Runcorn was pompous at times, but it was his manner of defending himself from the triviality he felt in his life, perhaps the loneliness. He was a man who seemed to know little else but the concern of his work, the value it gave him, even his relationships with others. Evan realised he knew nothing whatever of the man Runcorn was when he left the police station, except that he never spoke of family or other friends, other pastimes. Had Monk ever considered such things?
"Do you still think he should have pressed the cases of rape alone?" he asked, hearing the criticism in his voice.
Monk shrugged. "No." He sounded reluctant. "He was right. It would have put the victims through more of an ordeal than the offenders…
presuming they would even have testified… which they probably wouldn't. I would not ask any woman I cared for to do that. We would be pursuing it far more for our own sense of vengeance than anything to do with the well-being of the women, or even justice. They would suffer and the men would go free. We wouldn't even be able to try them again, even if we eventually found proof, because they would have been vindicated by the law.”
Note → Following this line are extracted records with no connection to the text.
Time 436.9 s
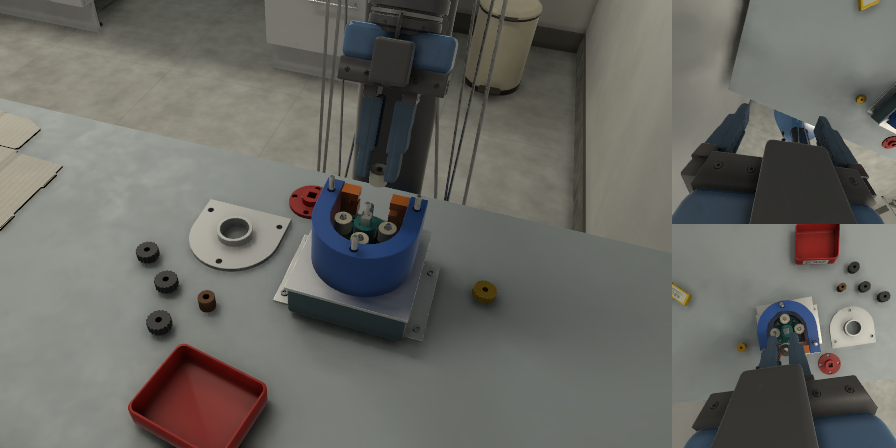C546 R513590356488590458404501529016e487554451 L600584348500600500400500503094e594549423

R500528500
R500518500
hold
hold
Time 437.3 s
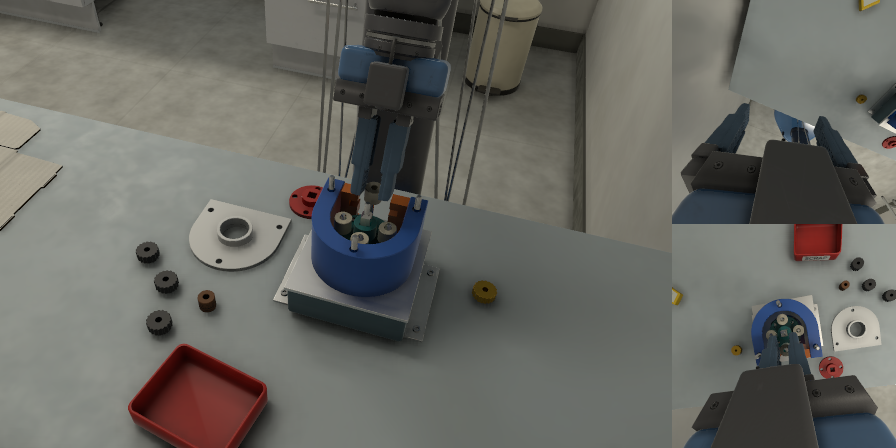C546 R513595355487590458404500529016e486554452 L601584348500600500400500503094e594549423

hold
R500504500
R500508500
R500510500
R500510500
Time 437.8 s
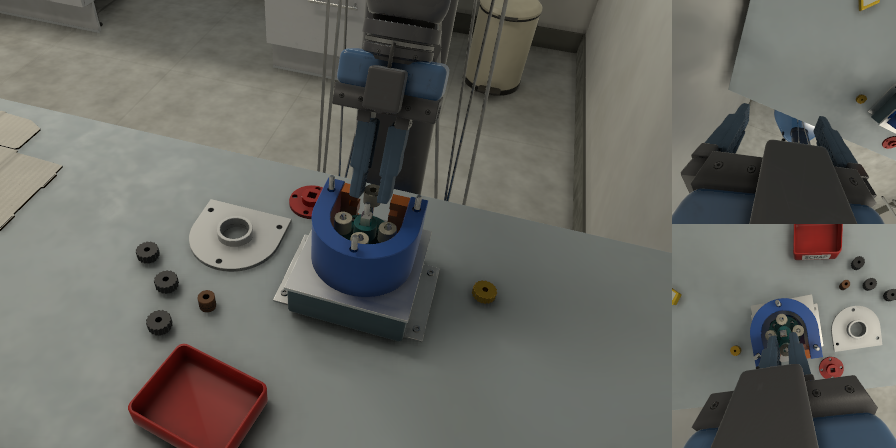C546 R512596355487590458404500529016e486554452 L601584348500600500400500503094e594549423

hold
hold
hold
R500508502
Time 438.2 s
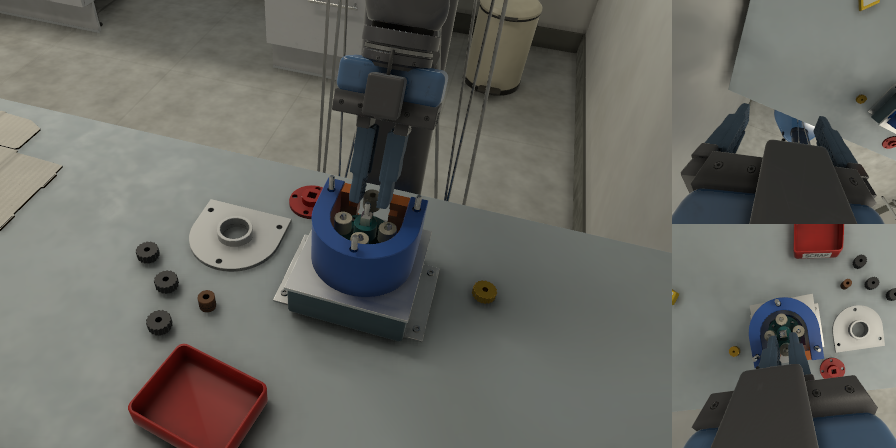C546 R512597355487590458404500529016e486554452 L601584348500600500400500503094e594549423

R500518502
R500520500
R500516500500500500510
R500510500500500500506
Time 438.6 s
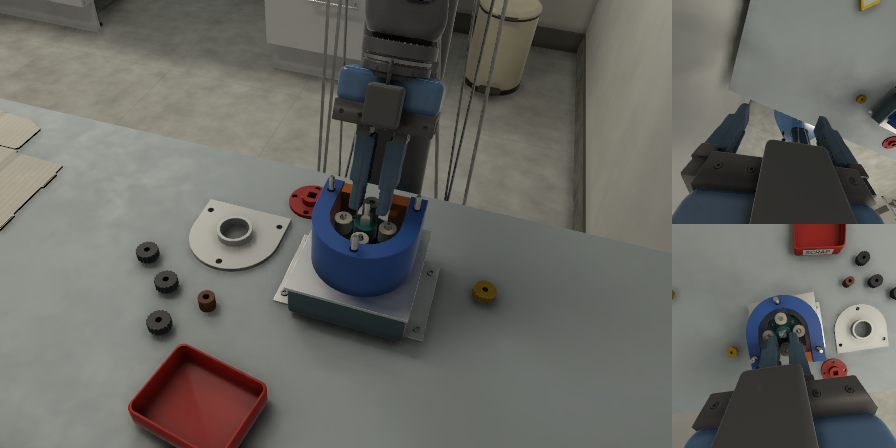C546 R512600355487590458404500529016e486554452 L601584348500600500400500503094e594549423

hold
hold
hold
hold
There was anger in his face, but it was for the situation, not for Runcorn.
"Rape is not a crime for which we have any answer even remotely just, or compassionate," he went on. "It strikes at a part of the emotions which we don't exercise honestly, let alone govern with rationality. It is even more primitive than murder. Why is that, Evan? We deny it, excuse it, torture logic and twist facts to pretend it did not happen, that somehow it was the victim's fault, and therefore not the crime we named it.”
"I don't know," Evan said, even as he was thinking. "It is something to do with violation…”
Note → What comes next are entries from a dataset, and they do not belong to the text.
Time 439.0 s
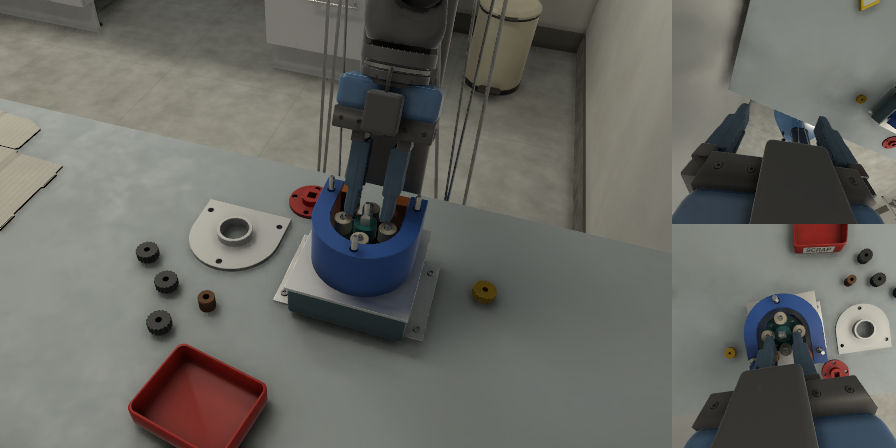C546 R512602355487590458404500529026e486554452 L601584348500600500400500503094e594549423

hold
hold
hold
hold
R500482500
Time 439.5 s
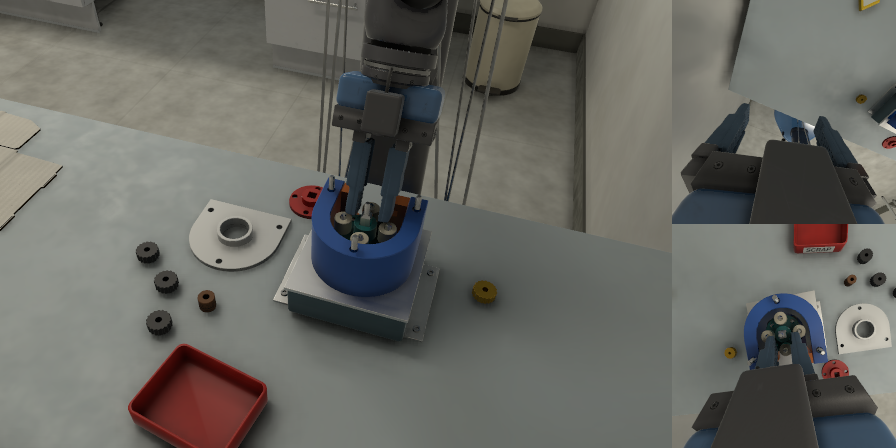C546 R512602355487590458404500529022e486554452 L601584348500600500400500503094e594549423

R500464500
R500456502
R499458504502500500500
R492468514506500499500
"For God's sake! It is the woman who is violated!" Monk exploded, his face dark.
"Yes, it is," Evan agreed wryly. "But the violation we get so upset about is our own. Our property has been spoiled. Someone has taken something to which only we have the right. The rape of any woman is a reminder that our own women can also be spoiled that way. It is a very intimate thing.”
"So is murder!" Monk retorted.
"Murder is only your own life." Evan was still thinking aloud. "Rape is the contamination of your posterity, the fountainhead of your immortality, if you look at it that way.”
Monk's eyebrows rose. "Do you look at it that way?”
"No. But then I believe in a resurrection of the body." Evan had thought he would apologise to Monk for his faith, but he found himself speaking with a perfectly calm and untroubled voice, as his own father would have done to a parishioner. "I believe in an individual soul which travels through eternity. This life is far from all there is, in fact it is a minute part, simply an antechamber, a deciding place where we choose the light from the dark, where we come to know what we truly value.”
"It's a place of bloody injustice, inequity and waste!" Monk said hoarsely. "How can you possibly walk around St. Giles, as you have been doing, and even imagine a God that is fit for anything but fear, or hate? Better for your sanity to think it is random, and simply do what you can to redress the worst monstrosities.”